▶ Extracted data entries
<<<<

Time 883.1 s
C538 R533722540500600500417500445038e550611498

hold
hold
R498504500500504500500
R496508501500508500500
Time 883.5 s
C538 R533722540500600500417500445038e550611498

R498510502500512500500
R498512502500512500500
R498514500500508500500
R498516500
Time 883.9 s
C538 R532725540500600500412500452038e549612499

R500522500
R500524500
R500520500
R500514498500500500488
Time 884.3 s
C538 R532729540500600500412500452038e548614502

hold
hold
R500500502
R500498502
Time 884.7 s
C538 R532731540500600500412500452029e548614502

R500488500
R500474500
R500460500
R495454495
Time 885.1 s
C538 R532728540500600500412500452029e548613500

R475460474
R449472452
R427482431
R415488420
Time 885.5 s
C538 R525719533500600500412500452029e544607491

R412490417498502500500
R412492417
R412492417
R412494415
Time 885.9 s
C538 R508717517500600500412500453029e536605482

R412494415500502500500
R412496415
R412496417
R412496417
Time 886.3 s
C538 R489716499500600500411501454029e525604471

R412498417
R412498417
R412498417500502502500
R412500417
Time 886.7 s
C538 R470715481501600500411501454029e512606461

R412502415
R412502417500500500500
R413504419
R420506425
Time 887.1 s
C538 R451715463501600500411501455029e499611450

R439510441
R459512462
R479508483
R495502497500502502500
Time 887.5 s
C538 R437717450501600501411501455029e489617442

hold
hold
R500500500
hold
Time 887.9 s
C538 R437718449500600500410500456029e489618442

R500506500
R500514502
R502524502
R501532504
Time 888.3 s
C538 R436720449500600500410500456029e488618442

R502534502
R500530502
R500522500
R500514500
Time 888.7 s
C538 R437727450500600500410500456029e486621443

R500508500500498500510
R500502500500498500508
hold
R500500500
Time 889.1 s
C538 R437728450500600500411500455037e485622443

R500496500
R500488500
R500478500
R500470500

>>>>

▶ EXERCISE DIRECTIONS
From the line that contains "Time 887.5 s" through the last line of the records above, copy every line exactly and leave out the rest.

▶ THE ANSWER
Time 887.5 s
C538 R437717450501600501411501455029e489617442

hold
hold
R500500500
hold
Time 887.9 s
C538 R437718449500600500410500456029e489618442

R500506500
R500514502
R502524502
R501532504
Time 888.3 s
C538 R436720449500600500410500456029e488618442

R502534502
R500530502
R500522500
R500514500
Time 888.7 s
C538 R437727450500600500410500456029e486621443

R500508500500498500510
R500502500500498500508
hold
R500500500
Time 889.1 s
C538 R437728450500600500411500455037e485622443

R500496500
R500488500
R500478500
R500470500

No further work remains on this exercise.